37. L'inizio della fine - Parte II

Start from the beginning
                                    

La zona era completamente diversa da tutto ciò cui ero stata abituata. Davanti a miei occhi si stagliava un'immensa distesa di schermi olografici, progettati dai viaggiatori del dipartimento. Le stanze degli scienziati erano separate dal vetro sottile e non smerigliato, riflettendo ogni fascio di luce che vi si produceva all'interno.

Mi ritrovai a volteggiare tra gli infiniti addetti ai servizi che mi passavano di fianco veloci e affiatati. Non avevo mai visto così tanto trambusto.

"Non c'è tempo da perdere" pensai inconsciamente. Ma la verità era che ne avevamo tutto quello che il mondo potesse desiderare.

«Delaney Holland? Cosa ci fa lei qui e chi l'ha autorizzata?» Il signor Valek mi squadrò da capo a piedi, visionando il taccuino elettronico con aria interrogativa.

«Jezebel Jonson mi ha ceduto il suo incarico e io-» mi interruppe alzando un dito a mezz'aria. Deglutii la poca saliva che avevo in corpo credendo che mi avrebbe ricacciata al mittente.

«Ero sul punto di venirvi a prelevare personalmente. Ma la sua presenza mi facilita di molto il lavoro. Ecco fatto, ora ha i permessi necessari per poter accedere ai diversi settori.» Il bracciale trillò divenendo di un intenso colore smeraldo.

«Posso attraversare il campo elettromagnetico?» domandai ingenuamente seguendo l'uomo che aveva riposto l'immaginifico tablet snodabile nel taschino. A grosse falcate si stava dirigendo verso l'unico laboratorio trincerato dietro le lamiere. Un'ulteriore barriera si poneva a separare quel luogo dal resto del piano.

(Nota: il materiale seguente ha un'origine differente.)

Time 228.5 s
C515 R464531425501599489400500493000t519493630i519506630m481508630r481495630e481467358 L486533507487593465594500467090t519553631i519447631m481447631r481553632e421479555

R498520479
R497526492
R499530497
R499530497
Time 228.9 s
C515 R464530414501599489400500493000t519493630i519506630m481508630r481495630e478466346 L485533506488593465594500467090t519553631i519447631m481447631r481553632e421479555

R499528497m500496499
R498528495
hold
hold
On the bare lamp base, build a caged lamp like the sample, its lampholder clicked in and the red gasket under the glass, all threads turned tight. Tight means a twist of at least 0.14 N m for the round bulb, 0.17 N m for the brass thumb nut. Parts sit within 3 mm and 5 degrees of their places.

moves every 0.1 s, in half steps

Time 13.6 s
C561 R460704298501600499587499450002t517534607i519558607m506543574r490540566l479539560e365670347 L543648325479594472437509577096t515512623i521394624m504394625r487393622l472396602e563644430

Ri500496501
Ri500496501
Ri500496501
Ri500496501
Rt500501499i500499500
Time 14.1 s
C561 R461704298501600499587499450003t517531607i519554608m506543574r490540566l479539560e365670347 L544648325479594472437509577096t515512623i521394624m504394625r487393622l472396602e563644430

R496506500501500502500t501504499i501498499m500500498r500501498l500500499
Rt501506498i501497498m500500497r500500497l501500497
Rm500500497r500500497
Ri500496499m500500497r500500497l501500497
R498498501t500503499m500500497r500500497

Disordine, baccano e tumulto regnavano sovrani nello spazio che aveva concepito le migliori invenzioni dell'universo.

Sui tavoli ovali migliaia di miniature dei gigafut erano fatti a pezzi e accuratamente ricomposte, mentre ai loro lati le fibre di carbonio venivano piegate nelle tute più eleganti che i sarti avessero potuto confezionare.

Piccole sfere di metallo erano accuratamente pesate e studiate. L'enorme quantità di personale che riversava in quello stand mi fece intuire che quell'invenzione non fosse di facile manutenzione. E, mentre uno degli addetti maneggiava il materiale lucente con indosso due spesse lenti a coprire le retine, alle sue spalle delle scintille iniziarono a librarsi per aria.

"Se non presti attenzione rischiamo di saltare in aria!" aveva urlato al più giovane inventore.

Spalancai le palpebre cercando di volgere la mia attenzione altrove, ma non era semplice! I fattorini non facevano altro che passarmi accanto per fornire i componenti essenziali e prelevare il lavoro fabbricato alla perfezione. Era una catena di montaggio in piena di regola.

Nessuno era intenzionato a starsene beatamente in panciolle. Tutti collaboravano attivamente per creare il futuro. Ognuno aveva il proprio compito.

A farmi tornare con la testa sulle spalle ci pensò un viaggiatore con il quale mi scontrai.

«Chiedo venia!» Ma l'uomo indossava un casco esoscheletrico che non gli rendeva possibile udirmi. Lo osservai in silenzio domandandomi a cosa servisse.

«Il futuro passa per la ricerca. Deve scusare il nostro modo di fare, penso non sia abituata a tale caos.» Scrollai le spalle. In realtà, quell'ambiente mi ricordava le immense giornate trascorse in università in cui la folla gremita di studenti disperati calcava i centenari graniti. Anche loro erano costantemente in moto, in un certo senso.

Giungemmo innanzi gli spessi muri di metallo che segnavano i contorni della camera blindata. Valek scrollò l'indice sullo schermo luminoso, permettendo alle difese di cedere e guadagnandoci l'ingresso.

Un passo in avanti e la pesante porta si richiuse alle nostre spalle, lasciando fuori sia il chiacchiericcio che la luminosità delle fiaccole a energia compressa.